Historian David J. Garrow’s Rising Star: The Making of Barack Obama is an epic, checking in at nearly 1,500 pages and based on more than 1000 interviews, including with the former president himself. Like Garrow’s Pulitzer Prize-winning biography of Martin Luther King, Jr., Rising Star finds the man behind the legend. President Obama is not the saint we hoped for, and this isn’t the book to go to if you want to envelop yourself in nostalgia for eight blissful years of hope and change. The Obama you find here is much more complicated than even he makes himself out to be in his well-regarded memoirs, much more flawed than the hero in the Oval Office, and much more interesting than you thought he could be.

 
 

Michael Hurd’s Thursday Night Lights: The Story of Black High School Football in Texas reveals a largely unknown piece of sports history that is just as enthralling as (and maybe even more important than) H.G. Bissinger’s Friday Night Lights and the fictional counterparts it has spawned. In Texas, until the end of the 1960s, white high school football teams played on Fridays, while black high school football teams played on Wednesdays and Thursdays. Hurd, a Houston native and former sportswriter who is now the director of Prairie View A&M University’s Texas Institute for the Preservation of History and Culture, shares the story of the creation of the Prairie View Interscholastic League where these teams played, the years when it flourished, and what happened after integration. It’s a celebration as well as a reminder of how quickly your history can get erased if you’re not the one writing it.

 
 

Laura Spinney’s Pale Rider: The Spanish Flu of 1918 and How It Changed the World is scarier than science fiction. The Spanish flu pandemic of 1918-1920 (which probably began in Kansas) killed more people than World Wars I and II combined, striking not just the elderly and infirm but healthy adults, who died brutally in a matter of days or hours as their lungs filled with fluid. Spinney, a science journalist, traces the path of the disease (which decimated communities from Alaska to India), the political and medical responses to its spread, and the scientific fight to stop it (which continues today). You’ll want to get your flu shot after reading this book; you’ll also understand that the speed at which the flu evolves can make the vaccine ineffective.

 
 

Elizabeth Cobbs’s The Hello Girls: America’s First Women Soldiers tells the story of the forgotten women who helped win World War I: American switchboard operators. Historian Cobbs draws on diary entries to bring these courageous and nimble female soldiers to life.
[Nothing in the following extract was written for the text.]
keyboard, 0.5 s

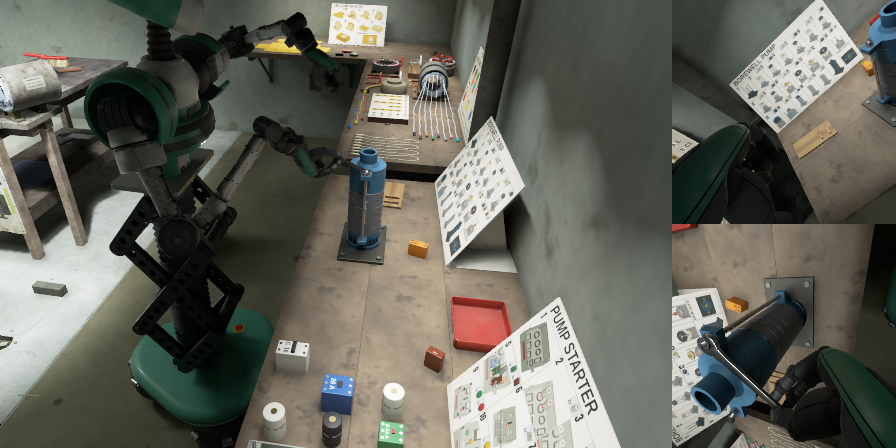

The “Hello Girls” helped the underprepared Americans win the war and paved the way for women’s suffrage. Yet they were left out of history, and the military denied them veteran status for 60 years. Hello Girls is the book they deserve.

 
 
 
 

Martin Puchner’s The Written Word: The Power of Stories to Shape People, History, Civilization unpacks 4,000 years of world literature via 16 foundational texts that helped create the world we live (and read) in today. Puchner, a literary scholar, isn’t making an argument that’s new to bookworms, but he shares the stories behind the stories and the change they created with verve and affection.

 
 
 
 
 
Sarah Rothbard is editor-at-large at Zócalo Public Square.